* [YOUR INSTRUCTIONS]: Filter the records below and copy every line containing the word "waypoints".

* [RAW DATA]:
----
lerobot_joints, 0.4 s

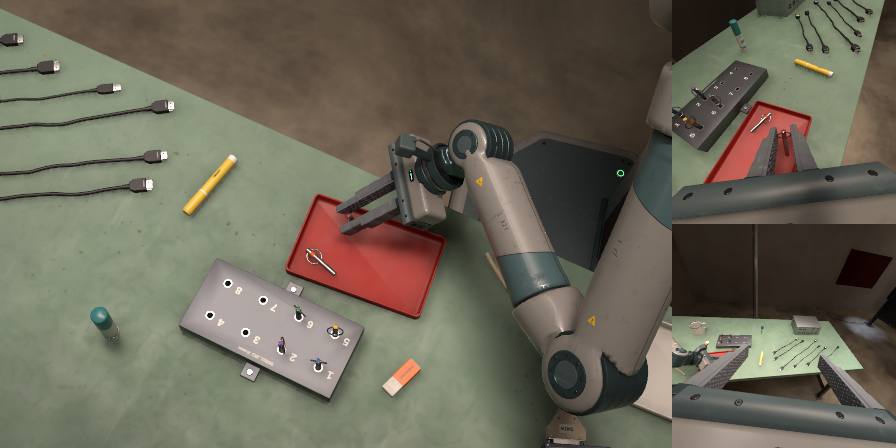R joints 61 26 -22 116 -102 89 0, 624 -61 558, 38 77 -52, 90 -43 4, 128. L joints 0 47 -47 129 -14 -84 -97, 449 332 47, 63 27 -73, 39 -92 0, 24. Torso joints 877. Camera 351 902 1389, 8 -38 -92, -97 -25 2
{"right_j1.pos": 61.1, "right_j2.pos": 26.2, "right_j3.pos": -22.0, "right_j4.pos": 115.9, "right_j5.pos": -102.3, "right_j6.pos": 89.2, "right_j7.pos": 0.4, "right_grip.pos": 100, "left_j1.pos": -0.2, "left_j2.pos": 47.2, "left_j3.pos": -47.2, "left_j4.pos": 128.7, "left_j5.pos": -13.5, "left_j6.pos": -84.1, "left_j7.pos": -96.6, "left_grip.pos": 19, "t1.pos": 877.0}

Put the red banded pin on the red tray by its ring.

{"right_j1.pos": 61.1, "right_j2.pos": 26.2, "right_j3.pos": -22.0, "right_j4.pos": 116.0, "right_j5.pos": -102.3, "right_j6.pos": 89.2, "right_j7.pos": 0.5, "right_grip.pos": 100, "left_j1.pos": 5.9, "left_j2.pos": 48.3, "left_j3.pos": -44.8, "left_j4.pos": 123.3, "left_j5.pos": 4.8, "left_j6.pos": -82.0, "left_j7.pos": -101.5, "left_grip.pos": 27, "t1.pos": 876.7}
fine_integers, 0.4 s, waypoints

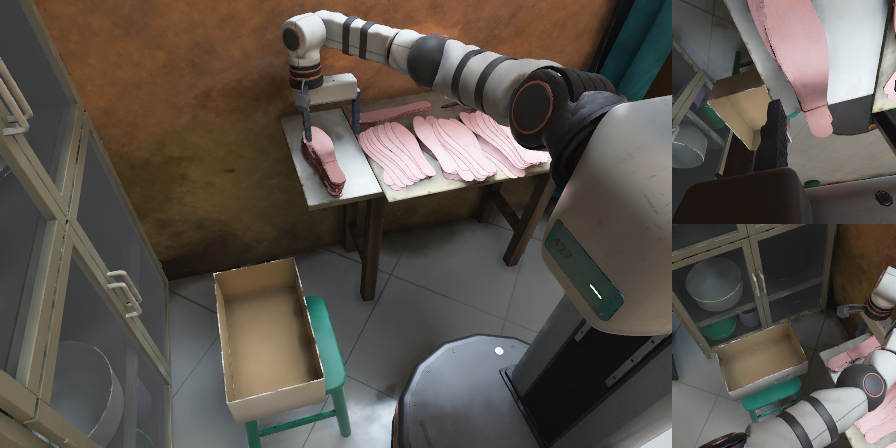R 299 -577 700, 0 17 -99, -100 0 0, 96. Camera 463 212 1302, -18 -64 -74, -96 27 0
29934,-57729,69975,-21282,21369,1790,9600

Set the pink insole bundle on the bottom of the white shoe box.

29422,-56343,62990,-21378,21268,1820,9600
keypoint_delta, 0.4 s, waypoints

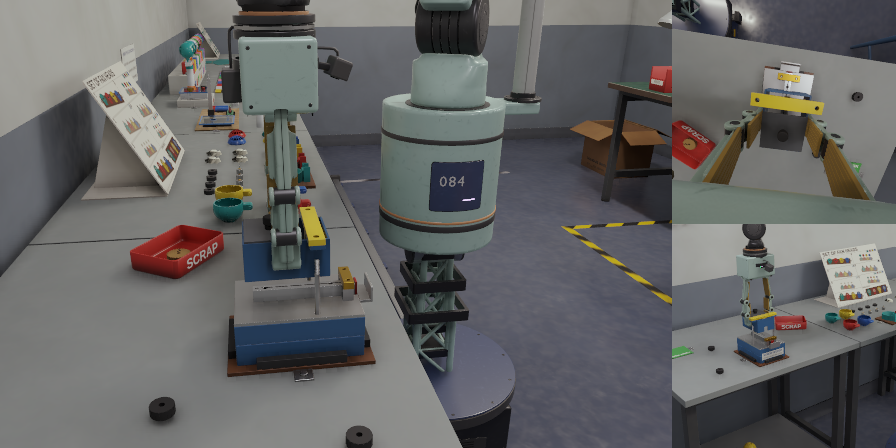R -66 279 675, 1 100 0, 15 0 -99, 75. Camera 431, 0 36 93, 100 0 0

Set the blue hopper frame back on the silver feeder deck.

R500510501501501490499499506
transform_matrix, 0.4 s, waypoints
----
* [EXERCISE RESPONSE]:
fine_integers, 0.4 s, waypoints
keypoint_delta, 0.4 s, waypoints
transform_matrix, 0.4 s, waypoints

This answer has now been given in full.